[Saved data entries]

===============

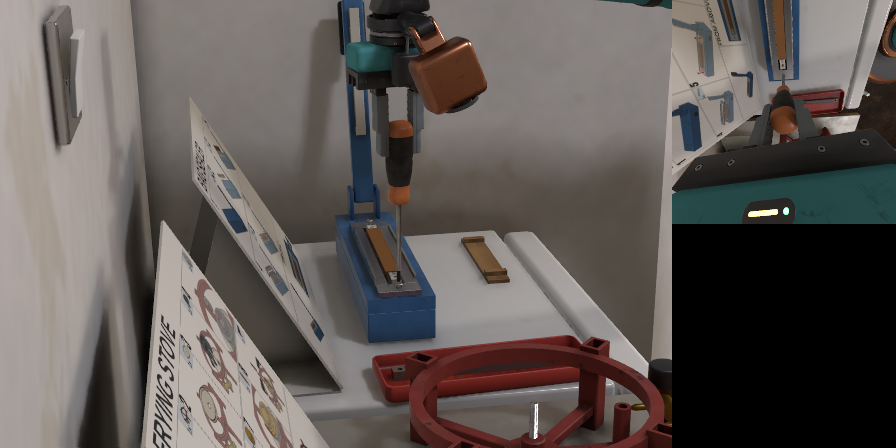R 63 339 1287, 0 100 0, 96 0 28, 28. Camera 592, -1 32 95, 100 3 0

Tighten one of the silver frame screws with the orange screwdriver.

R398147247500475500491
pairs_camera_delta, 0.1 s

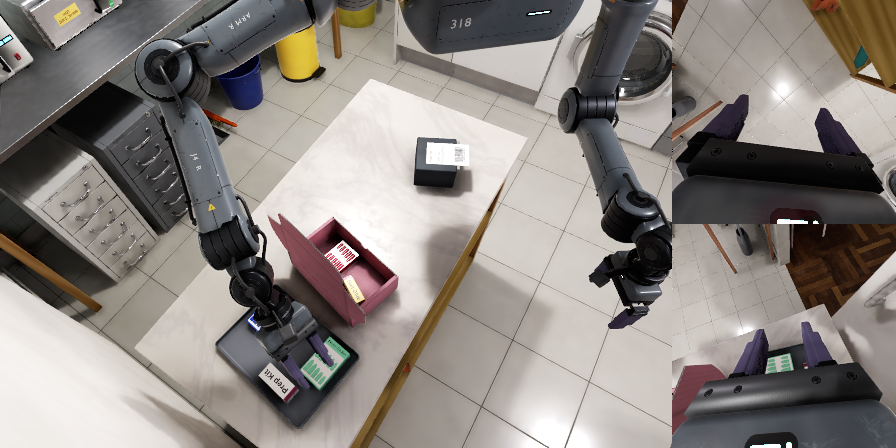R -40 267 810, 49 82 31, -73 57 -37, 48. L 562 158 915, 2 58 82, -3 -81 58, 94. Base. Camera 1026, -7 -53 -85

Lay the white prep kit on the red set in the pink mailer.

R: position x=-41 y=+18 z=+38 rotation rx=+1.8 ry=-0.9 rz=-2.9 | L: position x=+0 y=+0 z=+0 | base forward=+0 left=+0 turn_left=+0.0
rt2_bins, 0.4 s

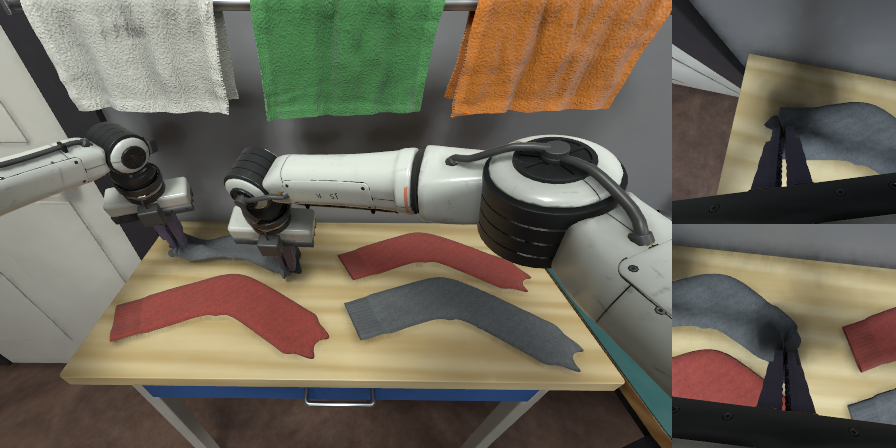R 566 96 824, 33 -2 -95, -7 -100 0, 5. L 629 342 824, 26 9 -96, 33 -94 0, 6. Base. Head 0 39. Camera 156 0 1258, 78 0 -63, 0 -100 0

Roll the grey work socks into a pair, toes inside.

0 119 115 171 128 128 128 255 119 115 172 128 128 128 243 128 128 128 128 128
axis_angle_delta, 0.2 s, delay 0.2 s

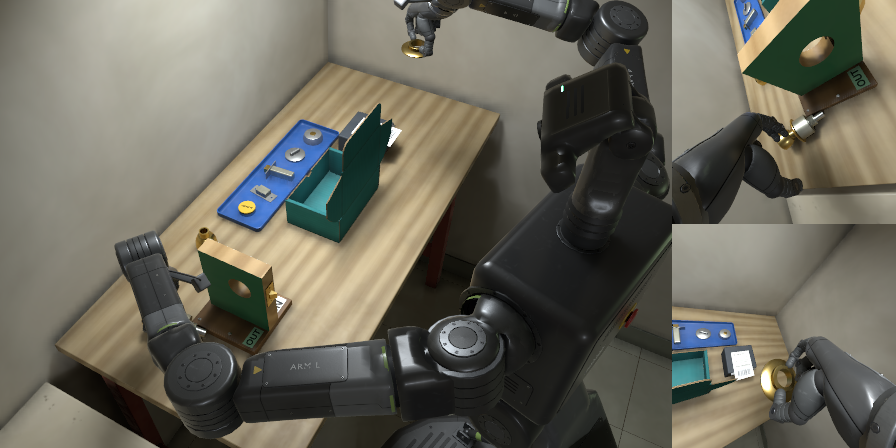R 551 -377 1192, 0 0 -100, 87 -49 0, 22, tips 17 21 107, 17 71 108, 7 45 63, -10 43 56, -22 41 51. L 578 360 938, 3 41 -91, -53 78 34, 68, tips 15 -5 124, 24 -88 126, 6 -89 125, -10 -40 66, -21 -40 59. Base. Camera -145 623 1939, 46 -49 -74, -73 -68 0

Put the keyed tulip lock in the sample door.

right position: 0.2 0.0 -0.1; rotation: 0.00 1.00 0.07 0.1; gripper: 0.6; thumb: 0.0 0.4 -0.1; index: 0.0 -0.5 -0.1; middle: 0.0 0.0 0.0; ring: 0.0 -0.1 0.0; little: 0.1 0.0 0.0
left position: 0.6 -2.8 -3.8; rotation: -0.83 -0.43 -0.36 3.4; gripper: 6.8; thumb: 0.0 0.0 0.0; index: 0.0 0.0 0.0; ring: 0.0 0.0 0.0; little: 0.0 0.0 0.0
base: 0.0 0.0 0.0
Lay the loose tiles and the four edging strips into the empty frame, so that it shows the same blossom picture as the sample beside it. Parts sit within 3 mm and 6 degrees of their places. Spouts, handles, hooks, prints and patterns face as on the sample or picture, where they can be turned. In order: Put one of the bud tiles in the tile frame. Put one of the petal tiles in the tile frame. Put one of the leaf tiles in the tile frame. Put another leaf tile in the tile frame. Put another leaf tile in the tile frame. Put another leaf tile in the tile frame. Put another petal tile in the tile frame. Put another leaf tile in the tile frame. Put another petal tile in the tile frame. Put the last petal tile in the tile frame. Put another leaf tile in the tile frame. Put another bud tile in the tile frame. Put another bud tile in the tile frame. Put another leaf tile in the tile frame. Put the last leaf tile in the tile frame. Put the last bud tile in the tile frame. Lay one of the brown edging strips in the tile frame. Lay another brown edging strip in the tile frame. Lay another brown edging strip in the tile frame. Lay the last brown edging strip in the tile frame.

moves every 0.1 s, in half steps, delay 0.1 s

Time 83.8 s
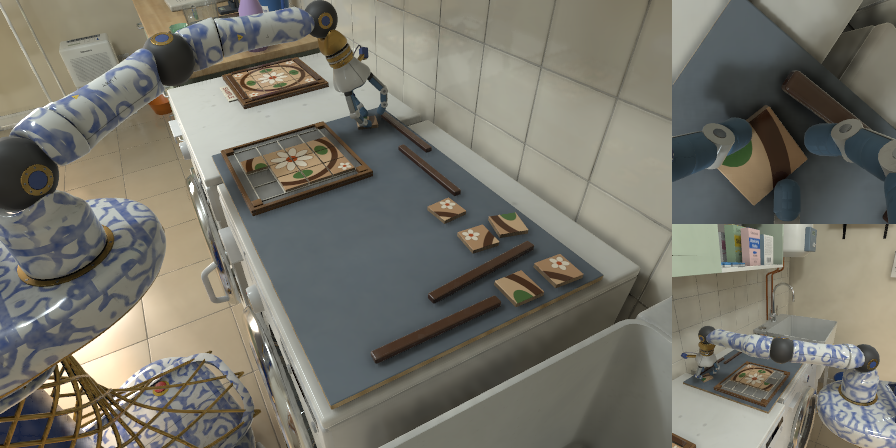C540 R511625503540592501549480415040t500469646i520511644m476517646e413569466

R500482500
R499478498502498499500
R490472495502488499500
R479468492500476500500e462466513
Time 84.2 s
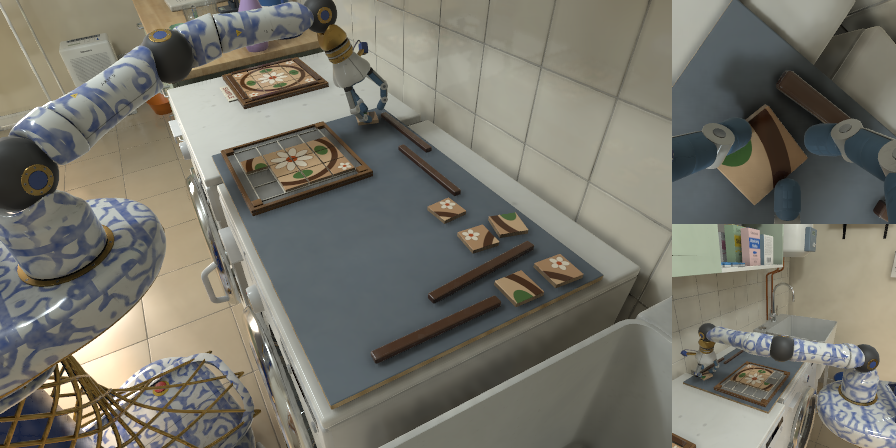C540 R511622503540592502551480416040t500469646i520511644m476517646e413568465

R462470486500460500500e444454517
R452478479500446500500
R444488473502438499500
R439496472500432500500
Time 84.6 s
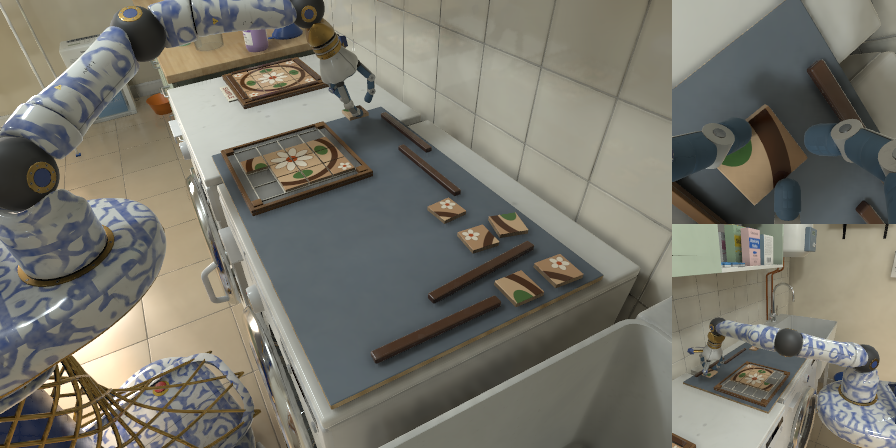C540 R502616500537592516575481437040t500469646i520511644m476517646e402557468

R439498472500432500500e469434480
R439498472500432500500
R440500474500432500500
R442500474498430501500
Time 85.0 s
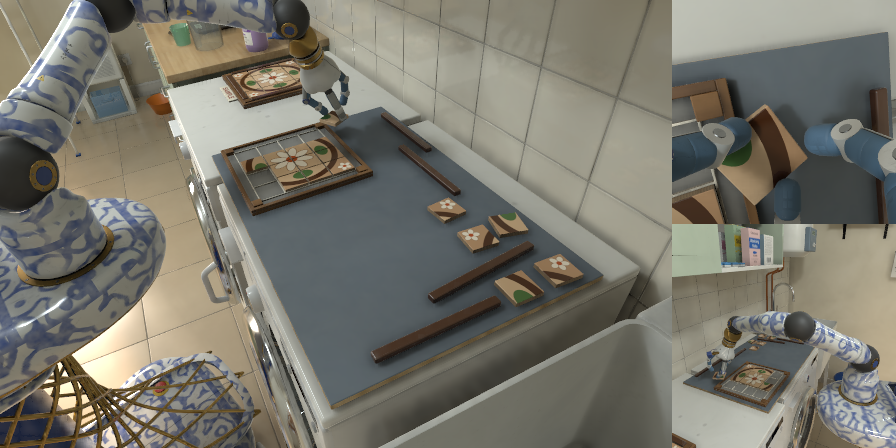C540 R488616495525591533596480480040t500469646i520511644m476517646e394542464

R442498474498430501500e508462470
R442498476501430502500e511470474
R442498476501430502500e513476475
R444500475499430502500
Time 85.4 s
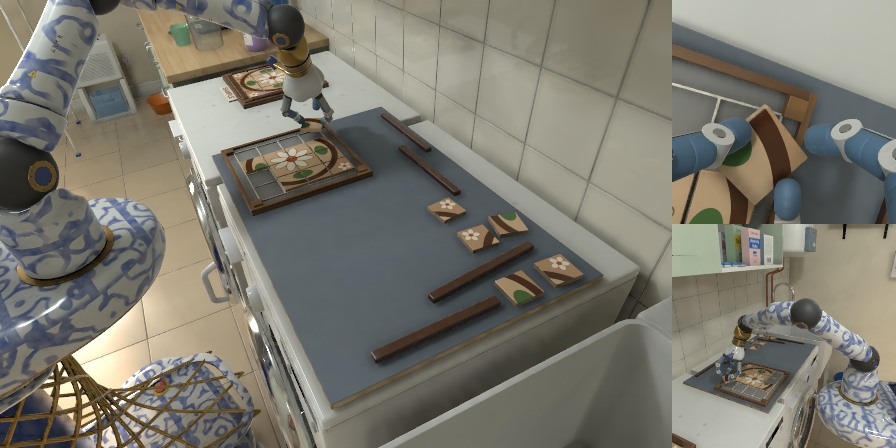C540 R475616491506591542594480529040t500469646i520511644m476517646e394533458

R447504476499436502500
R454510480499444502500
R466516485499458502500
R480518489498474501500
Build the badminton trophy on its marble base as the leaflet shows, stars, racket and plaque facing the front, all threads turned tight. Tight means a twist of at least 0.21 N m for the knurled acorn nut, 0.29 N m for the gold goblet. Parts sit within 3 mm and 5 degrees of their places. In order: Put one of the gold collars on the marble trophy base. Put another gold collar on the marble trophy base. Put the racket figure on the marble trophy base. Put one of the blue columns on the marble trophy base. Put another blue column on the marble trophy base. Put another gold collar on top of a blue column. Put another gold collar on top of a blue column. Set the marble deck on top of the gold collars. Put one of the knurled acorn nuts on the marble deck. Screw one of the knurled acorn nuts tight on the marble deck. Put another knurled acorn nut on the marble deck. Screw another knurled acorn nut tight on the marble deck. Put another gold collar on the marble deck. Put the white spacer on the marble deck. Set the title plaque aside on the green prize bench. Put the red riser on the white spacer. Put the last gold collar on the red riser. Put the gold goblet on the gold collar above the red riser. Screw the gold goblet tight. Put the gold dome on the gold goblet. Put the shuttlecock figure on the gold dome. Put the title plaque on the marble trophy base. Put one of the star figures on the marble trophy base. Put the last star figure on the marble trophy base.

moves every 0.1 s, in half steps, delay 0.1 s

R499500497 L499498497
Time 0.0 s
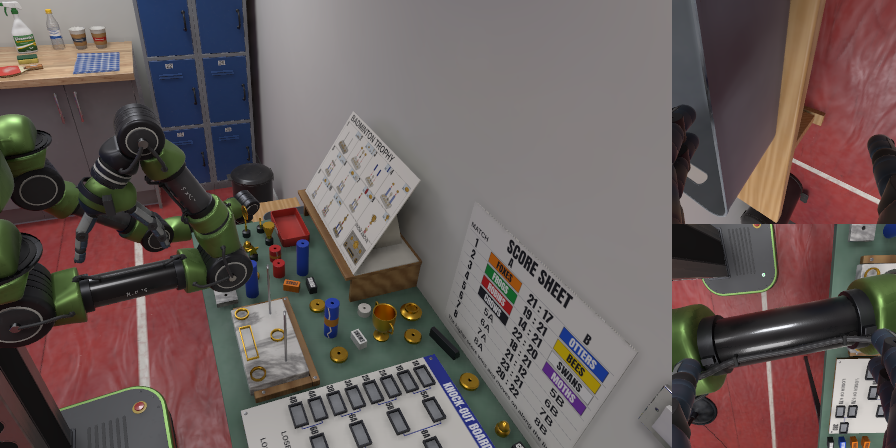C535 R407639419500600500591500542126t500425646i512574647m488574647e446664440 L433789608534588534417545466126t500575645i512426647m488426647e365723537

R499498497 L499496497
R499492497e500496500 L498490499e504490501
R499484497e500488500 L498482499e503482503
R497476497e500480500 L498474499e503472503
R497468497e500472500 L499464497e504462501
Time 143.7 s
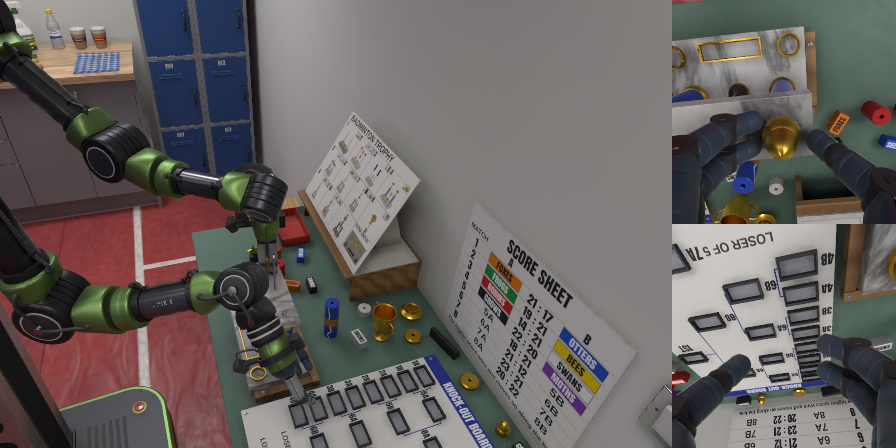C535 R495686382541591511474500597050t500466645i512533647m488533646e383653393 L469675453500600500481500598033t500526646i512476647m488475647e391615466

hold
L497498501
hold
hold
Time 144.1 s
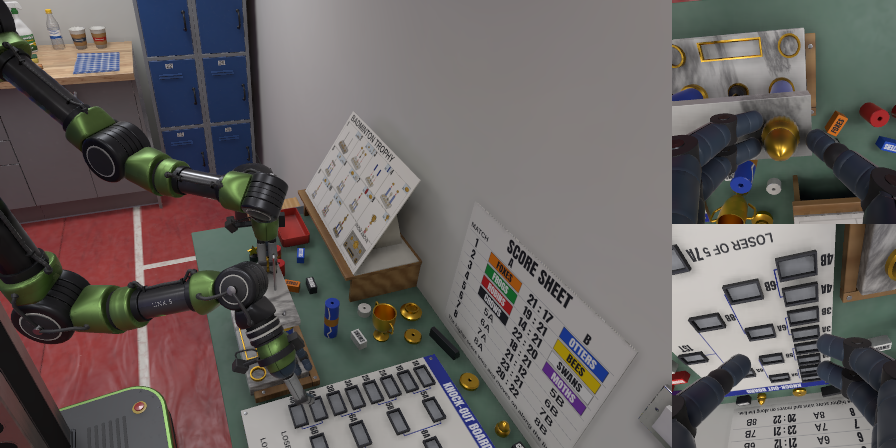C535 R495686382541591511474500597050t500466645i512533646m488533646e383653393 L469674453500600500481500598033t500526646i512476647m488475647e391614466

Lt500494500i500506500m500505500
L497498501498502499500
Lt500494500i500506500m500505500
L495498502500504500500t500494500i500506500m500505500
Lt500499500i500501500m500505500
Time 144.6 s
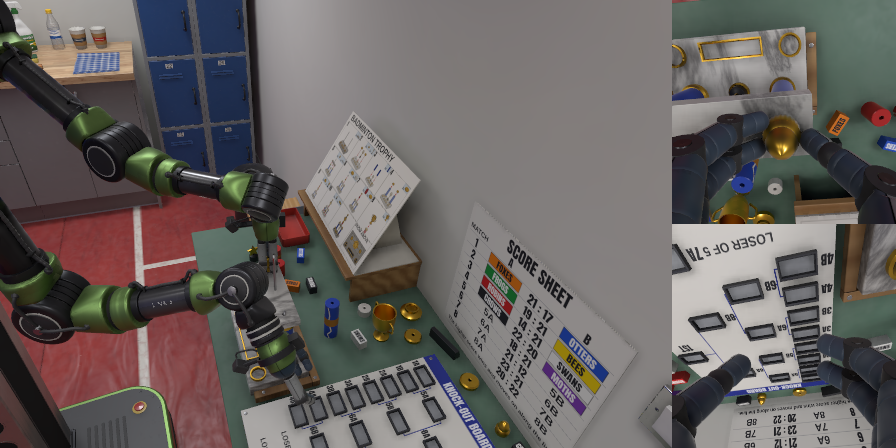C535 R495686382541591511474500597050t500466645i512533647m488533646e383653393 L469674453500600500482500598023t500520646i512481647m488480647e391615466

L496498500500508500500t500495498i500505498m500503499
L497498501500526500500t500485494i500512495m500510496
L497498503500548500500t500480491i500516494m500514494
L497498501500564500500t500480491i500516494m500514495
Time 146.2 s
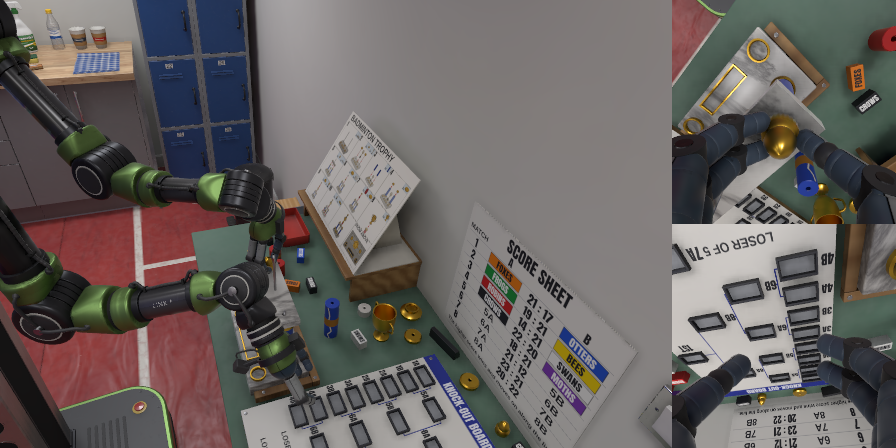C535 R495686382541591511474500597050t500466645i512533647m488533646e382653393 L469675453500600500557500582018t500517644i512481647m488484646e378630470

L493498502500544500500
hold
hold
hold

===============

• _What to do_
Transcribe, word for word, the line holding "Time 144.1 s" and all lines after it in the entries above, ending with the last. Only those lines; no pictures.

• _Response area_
Time 144.1 s
C535 R495686382541591511474500597050t500466645i512533646m488533646e383653393 L469674453500600500481500598033t500526646i512476647m488475647e391614466

Lt500494500i500506500m500505500
L497498501498502499500
Lt500494500i500506500m500505500
L495498502500504500500t500494500i500506500m500505500
Lt500499500i500501500m500505500
Time 144.6 s
C535 R495686382541591511474500597050t500466645i512533647m488533646e383653393 L469674453500600500482500598023t500520646i512481647m488480647e391615466

L496498500500508500500t500495498i500505498m500503499
L497498501500526500500t500485494i500512495m500510496
L497498503500548500500t500480491i500516494m500514494
L497498501500564500500t500480491i500516494m500514495
Time 146.2 s
C535 R495686382541591511474500597050t500466645i512533647m488533646e382653393 L469675453500600500557500582018t500517644i512481647m488484646e378630470

L493498502500544500500
hold
hold
hold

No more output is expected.